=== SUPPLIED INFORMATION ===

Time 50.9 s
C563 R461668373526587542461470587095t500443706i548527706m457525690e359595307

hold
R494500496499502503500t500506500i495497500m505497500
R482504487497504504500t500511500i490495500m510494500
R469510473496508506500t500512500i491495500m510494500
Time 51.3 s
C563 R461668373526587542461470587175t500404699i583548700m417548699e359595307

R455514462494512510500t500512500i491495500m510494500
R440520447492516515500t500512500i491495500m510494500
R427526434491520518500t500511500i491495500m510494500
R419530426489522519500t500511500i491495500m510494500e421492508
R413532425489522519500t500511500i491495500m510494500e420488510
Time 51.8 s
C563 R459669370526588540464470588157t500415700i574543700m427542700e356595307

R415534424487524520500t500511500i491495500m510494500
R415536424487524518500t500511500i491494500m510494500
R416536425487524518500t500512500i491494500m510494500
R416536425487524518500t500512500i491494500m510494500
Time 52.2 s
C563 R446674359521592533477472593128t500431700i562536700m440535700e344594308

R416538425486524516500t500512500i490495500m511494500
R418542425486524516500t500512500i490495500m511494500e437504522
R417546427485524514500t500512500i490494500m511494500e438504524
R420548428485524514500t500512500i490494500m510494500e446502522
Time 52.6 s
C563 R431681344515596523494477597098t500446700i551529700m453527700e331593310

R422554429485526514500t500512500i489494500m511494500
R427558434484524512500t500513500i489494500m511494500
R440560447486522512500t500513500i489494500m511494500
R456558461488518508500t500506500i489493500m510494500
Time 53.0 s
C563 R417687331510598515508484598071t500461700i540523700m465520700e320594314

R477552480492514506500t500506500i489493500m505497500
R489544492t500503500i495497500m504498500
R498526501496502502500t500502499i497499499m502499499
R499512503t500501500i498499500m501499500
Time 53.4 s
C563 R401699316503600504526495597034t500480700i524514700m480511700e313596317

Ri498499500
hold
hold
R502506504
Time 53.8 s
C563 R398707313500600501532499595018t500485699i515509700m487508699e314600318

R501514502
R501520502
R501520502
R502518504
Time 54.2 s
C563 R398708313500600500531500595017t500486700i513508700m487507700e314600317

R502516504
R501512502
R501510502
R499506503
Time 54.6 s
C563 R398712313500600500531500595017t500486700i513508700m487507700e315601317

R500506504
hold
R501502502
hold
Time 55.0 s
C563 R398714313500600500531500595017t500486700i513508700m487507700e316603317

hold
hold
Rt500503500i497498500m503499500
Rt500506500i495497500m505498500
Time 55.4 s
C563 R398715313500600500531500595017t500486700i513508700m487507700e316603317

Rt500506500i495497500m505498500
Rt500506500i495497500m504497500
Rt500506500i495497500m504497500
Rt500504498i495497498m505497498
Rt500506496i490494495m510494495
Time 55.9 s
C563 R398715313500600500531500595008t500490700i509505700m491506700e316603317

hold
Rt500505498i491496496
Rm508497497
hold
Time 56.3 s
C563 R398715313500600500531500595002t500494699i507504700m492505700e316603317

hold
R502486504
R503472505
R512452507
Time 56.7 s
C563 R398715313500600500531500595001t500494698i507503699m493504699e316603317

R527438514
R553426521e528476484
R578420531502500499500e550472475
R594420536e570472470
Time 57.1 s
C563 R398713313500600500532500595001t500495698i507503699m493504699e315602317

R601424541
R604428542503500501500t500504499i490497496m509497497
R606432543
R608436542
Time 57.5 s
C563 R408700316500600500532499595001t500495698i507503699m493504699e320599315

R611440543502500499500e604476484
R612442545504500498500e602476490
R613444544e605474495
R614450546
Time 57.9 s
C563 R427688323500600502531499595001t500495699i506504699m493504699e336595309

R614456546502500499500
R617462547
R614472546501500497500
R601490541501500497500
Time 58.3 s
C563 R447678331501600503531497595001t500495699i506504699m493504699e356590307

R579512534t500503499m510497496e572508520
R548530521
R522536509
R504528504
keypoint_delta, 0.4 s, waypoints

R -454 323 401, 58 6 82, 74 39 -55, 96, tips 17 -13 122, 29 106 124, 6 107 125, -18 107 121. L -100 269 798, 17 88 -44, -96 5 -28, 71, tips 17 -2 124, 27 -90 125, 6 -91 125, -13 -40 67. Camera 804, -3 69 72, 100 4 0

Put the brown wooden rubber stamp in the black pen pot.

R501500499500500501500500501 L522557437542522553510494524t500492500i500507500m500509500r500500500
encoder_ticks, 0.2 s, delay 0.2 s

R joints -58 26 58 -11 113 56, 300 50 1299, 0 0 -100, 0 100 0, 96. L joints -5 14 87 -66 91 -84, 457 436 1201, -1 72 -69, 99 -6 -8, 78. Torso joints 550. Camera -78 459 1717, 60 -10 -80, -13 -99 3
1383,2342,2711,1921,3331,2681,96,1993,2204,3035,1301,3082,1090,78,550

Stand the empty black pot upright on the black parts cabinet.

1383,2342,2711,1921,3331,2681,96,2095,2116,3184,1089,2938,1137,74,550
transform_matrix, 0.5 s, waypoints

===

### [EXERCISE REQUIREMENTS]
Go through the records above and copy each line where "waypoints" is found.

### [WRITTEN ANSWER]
keypoint_delta, 0.4 s, waypoints
transform_matrix, 0.5 s, waypoints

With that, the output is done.